A three-year veteran of the Student Association Senate launched a bid for the SA’s top post Thursday.
Sen. Imani Ross, U-at Large, a junior from Philadelphia, said her campaign will focus on three key issues – access, community and transparency. Ross, the chairwoman of the student life committee, is running on a platform with more than 10 main goals, including implementing mandatory cultural competency courses, renovating the third-floor terrace of the Marvin Center and creating a freshman housing system where students with similar interests live on the same floor.
“In those past three years, I’ve gotten to learn a lot, and now I want to apply what I’ve been learning to my community because I feel like my community is very underrepresented in the governing process,” Ross said.
If elected, Ross would be the first black female president of the SA.
She said she has spoken with administrators like Tim Miller, the associate dean of students, in the past few weeks about her plans and that her SA experience has allowed her to build a rapport with officials that would help her roll out projects quickly.
Ross emerged as a leader in the recent student response to a racist Snapchat post that spurred campus-wide conversation about racism and diversity. She introduced a resolution calling for the removal of the sorority Alpha Phi and a host of other measures to improve campus life for students of color.
Ross said if elected, she would seek to implement a general education requirement, mandating that all students take a course like Race and Racism or Women in Politics.
“It is sad to know some students don’t get to interact that way or have those productive dialogues without feeling like it’ll affect their student experience,” she said. “But it’s really important you have those dialogues. Why not do it in a healthy and productive academic setting?”
She said she would also work with administrators to create councils on diversity and sustainability – where student leaders can speak regularly with adminstrators on issues they are passionate about.
Ross is also seeking to eliminate “unnecessary” financial holds on student accounts, including restrictions on obtaining transcripts, which can prevent students from applying to jobs, scholarships and grants. Currently, students can be prevented from getting a transcript or registering for classes if they haven’t met requirements to visit an academic adviser or if they owe money to the University.
“If you think about it, you paid for those classes – that’s why you ended up getting a grade in the first place, because you were able to register and take the course – so you shouldn’t be penalized just because you have a financial burden,” Ross said.

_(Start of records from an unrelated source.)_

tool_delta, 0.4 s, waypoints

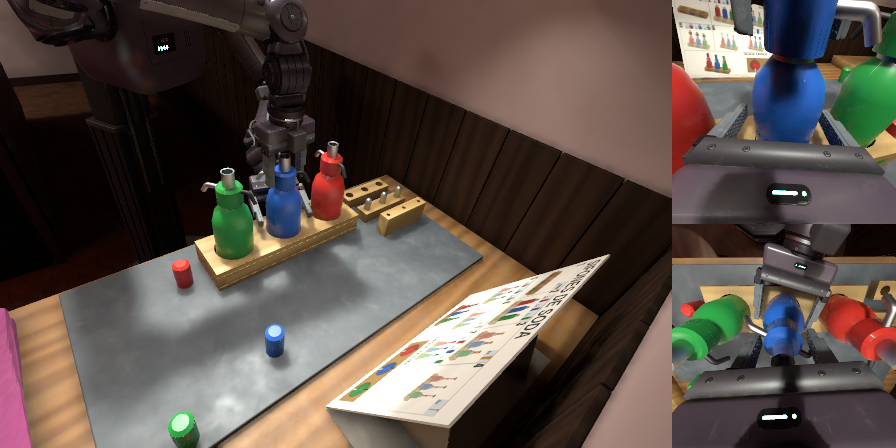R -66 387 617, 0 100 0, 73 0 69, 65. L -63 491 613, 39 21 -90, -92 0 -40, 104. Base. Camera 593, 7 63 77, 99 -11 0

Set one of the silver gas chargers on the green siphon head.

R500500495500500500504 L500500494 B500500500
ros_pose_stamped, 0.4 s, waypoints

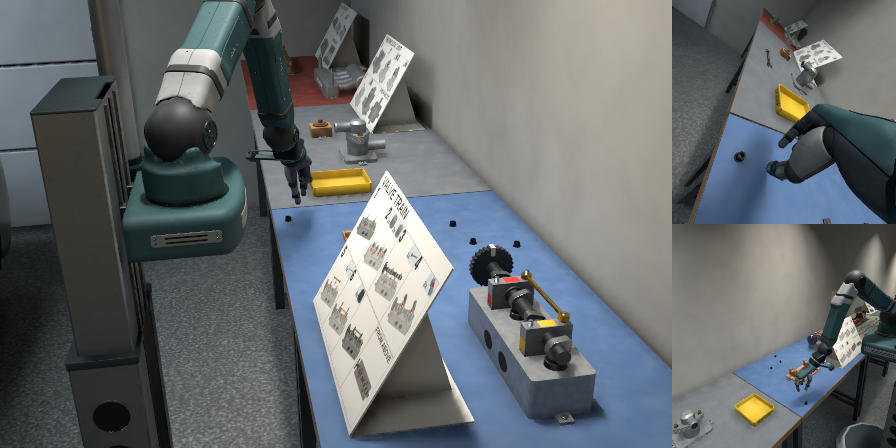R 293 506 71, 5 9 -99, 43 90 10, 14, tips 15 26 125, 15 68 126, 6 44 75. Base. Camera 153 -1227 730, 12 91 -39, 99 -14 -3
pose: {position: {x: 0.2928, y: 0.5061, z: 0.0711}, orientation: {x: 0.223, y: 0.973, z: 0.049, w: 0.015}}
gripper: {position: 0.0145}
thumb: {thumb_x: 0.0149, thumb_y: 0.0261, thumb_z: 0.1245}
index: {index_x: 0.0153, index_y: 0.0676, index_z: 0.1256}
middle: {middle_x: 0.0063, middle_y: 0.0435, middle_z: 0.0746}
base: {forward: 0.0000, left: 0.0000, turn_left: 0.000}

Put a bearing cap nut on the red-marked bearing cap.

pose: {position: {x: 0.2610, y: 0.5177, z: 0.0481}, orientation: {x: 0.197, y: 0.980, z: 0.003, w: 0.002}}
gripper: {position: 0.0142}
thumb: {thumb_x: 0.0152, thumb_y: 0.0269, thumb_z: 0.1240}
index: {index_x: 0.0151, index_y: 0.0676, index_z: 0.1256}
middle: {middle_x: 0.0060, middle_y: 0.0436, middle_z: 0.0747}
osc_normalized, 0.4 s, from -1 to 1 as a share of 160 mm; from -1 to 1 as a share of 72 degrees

Ross is also seeking to create a housing program that would place freshmen on the same residence hall floor as other students with similar values and hobbies, but would still allow them to request roommates. She said the program would expand the process used to determine freshman roommates to allow students to live on the same floor as peers with similar interests or ideals.
“What we’re trying to do is highlight what people like to do and see if they can build community based off what they like,” she said. “It’s a jumpstart to increasing diversity and inclusion as well as getting to know people.”
She hopes to pilot the program with freshmen and if it proves to be successful, upperclassmen could opt into it, Ross said.
Ross said she also hopes to remodel and create an outdoor rooftop garden on the Marvin Center third-floor terrace, which past presidential candidates have advocated in previous years. She said she spoke with Miller and University President Thomas LeBlanc about revamping the space, and both were interested in the idea.
“I want to also make it kind of kid-friendly,” she said. “There’s a lot of grad students here that don’t have family space, and they have families, they have wives and kids and husbands and children, and so I also want to give them a space where, when they come to campus, they can bring their family.”
She added that she hopes to create a resource handbook for incoming freshmen, specific to their school or college, that will include contact information for specific administrators and information about budgeting for the meal plans.
“I think the biggest issue with our community is that there is miscommunication within the community, and a lot of incoming freshmen are super excited to come here, but they’re only given small details about what the GW experience is about,” she said.
Concentrating on transparency, Ross said she wants to press administrators to be more open with the community by implementing a biannual “State of GW Address.” The address would include updates from the University president, the leaders of the Board of Trustees and the Faculty Senate and the president of the Student Association.
These officials all currently give updates three times a year during Board of Trustees meetings.
“This will be a way that all of us as students can get a clear idea of what GW is doing as a whole and also holding us accountable,” Ross said. “When you know that you have to eventually confront students, you tend to move a lot differently, when you have to have that productive confrontation.”
Cayla Harris, Kathryn Kline, Amber Mirza and Johnny Morreale contributed reporting.